Monday, April 8, 2013

BusinessWeek: Inside Apple's Plans for Its Futuristic, $5 Billion Headquarters


Inside Apple's Plans for Its Futuristic, $5 Billion Headquarters


By

At what turned out to be his last public appearance, Steve Jobs stood before the Cupertino City Council on June 7, 2011, to present plans for a new corporate campus for Apple (AAPL). Scarecrow thin but forceful as ever, Jobs displayed several renderings of a headquarters intended to accommodate more than 12,000 employees in a single, circular building. “It’s a little like a spaceship,” he said of the massive, four-story ring, which, at 2.8 million square feet, would be two-thirds the size of the Pentagon and set among 176 acres of trees where today there are mostly asphalt parking lots. “We have a shot,” he said, “at building the best office building in the world. I really do think that architecture students will come here to see it.”


Jobs presenting plans for Apple’s new campus

Jobs presenting plans for Apple’s new campus

Jobs died four months later, before the final plans could be submitted to Cupertino city planners, but he had made it clear that this corporate Shangri-La would be expensive. Apple would add 6,000 trees and hide nearly all the roads and parking spaces underground. There would be plenty of cafeterias, including one that could handle lunch for 3,000 employees. Jobs highlighted the main building’s curved exterior walls. The plans call for unprecedented 40-foot, floor-to-ceiling panes of concave glass from Germany. Before the Cupertino council, Jobs noted, “there isn’t a straight piece of glass on the whole building … and as you know if you build things, this isn’t the cheapest way to build them.”

He had that right. Since 2011, the budget for Apple’s Campus 2 has ballooned from less than $3 billion to nearly $5 billion, according to five people close to the project who were not authorized to speak on the record. If their consensus estimate is accurate, Apple’s expansion would eclipse the $3.9 billion being spent on the new World Trade Center complex in New York, and the new office space would run more than $1,500 per square foot—three times the cost of many top-of-the-line downtown corporate towers.
 
Before his death, Jobs had hoped to break ground in 2012 and to move in by the end of 2015. Apple will start tearing down the 26 buildings on the site in June, according to another person familiar with the plan. At the company’s annual meeting on Feb. 27, Chief Executive Officer Tim Cook said the move-in date has been pushed back to 2016. Apple declined to comment for this article.
 
One reason for the new timetable, say three people who have spoken to Apple personnel about the project, is that the company has been working with lead architect Foster + Partners to cut $1 billion from the budget before proceeding. Jobs and Apple first hired Norman Foster’s firm, renowned for the rebuilt Reichstag in Berlin and Hearst Tower in New York, in 2010. Apple has named a general contractor—a joint venture of DPR Construction, in Redwood City, Calif., and prefabrication specialists Skanska USA Building in New York—but has not finalized agreements with the scores of subcontractors needed to complete the job. Some contractors will be submitting bids by May. There’s so much dirt to be removed, excavating the site will take six months and require a continuous, 24-hour convoy of trucks, says a former Apple manager who heard a presentation from Foster’s firm.
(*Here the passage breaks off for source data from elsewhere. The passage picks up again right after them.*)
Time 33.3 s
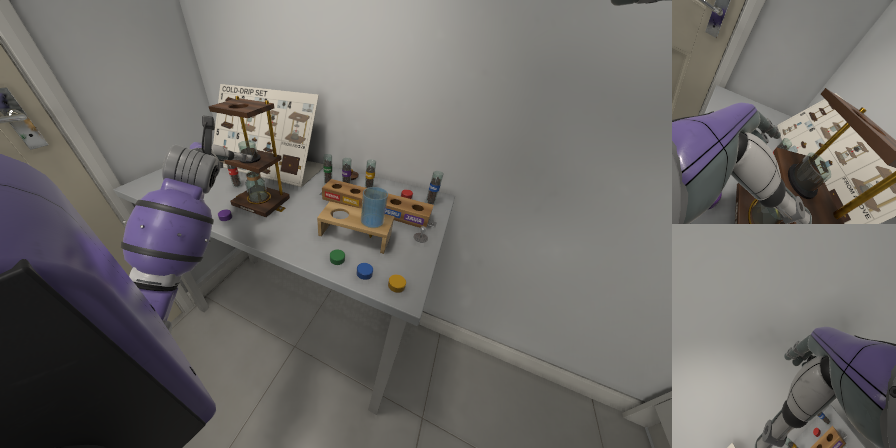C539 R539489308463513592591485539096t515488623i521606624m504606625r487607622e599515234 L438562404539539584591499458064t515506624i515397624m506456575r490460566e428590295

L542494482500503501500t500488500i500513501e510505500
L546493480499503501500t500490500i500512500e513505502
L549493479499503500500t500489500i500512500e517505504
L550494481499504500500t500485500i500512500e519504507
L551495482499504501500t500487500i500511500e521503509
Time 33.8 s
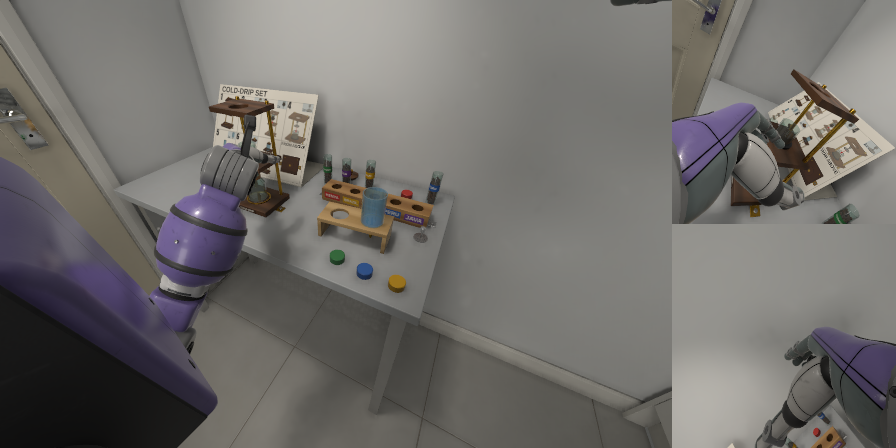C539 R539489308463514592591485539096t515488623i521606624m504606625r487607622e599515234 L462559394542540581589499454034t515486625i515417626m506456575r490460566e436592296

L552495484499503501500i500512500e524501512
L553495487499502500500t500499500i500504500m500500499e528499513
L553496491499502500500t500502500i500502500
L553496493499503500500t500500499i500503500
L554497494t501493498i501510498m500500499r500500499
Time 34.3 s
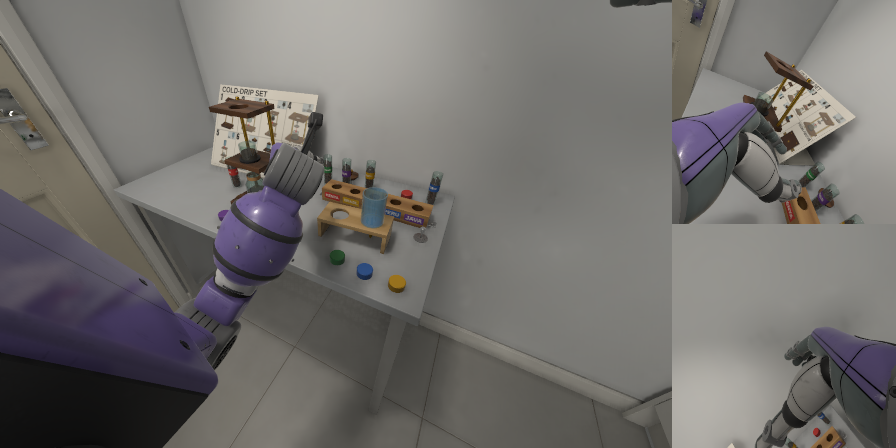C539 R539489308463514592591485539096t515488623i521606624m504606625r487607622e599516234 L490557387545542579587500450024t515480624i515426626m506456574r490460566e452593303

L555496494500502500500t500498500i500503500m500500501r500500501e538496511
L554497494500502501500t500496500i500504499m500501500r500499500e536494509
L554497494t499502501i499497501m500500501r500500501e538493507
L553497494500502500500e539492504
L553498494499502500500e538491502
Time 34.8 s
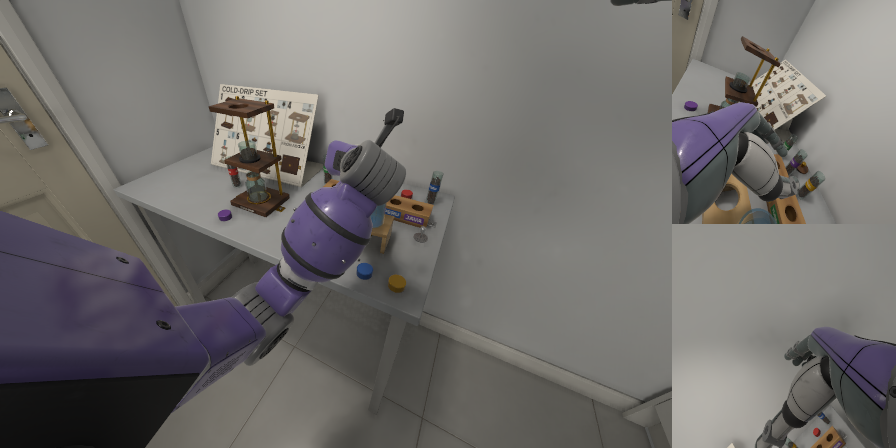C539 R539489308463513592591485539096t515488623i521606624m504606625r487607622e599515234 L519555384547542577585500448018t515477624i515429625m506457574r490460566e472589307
Cost overruns are to be expected on large construction projects, and the scale of this one has evolved—from an initial plan to accommodate 6,000 employees, to offices for 12,000 or even 13,000 in one place. Meanwhile, $1 billion is still less than 1 percent of Apple’s $137 billion in cash reserves. Yet the multibillion-dollar budget for Campus 2 could add fuel to the debate about what Apple’s doing with all its money. Investors didn’t squawk much when Apple was dominating the smartphone and tablet market, but shares have fallen 38 percent since September amid rising competition from Samsung Electronics and concerns about Apple’s product pipeline. Now shareholders are calling for a big dividend, stock buyback, or, in the case of Greenlight Capital’s David Einhorn, the issuance of a new class of preferred shares.
 
Apple has hinted it might oblige in some way, but critics are sure to question whether curved glass is the best use of funds. “It would take some convincing for me to understand why $5 billion is the right number for a project like this,” says Keith Goddard, the chief executive of Tulsa-based Capital Advisors, which owns 30,537 shares of Apple. “This is rubbing salt in the wound, to spend at a level that most anyone would say is extravagant, at a time when they’re being so stingy on dividends.” If the stock continues to underperform, Goddard predicts, “this headquarters would perpetuate the negative story.”
 
 
Burrows is a senior writer for Bloomberg Businessweek, based in San Francisco.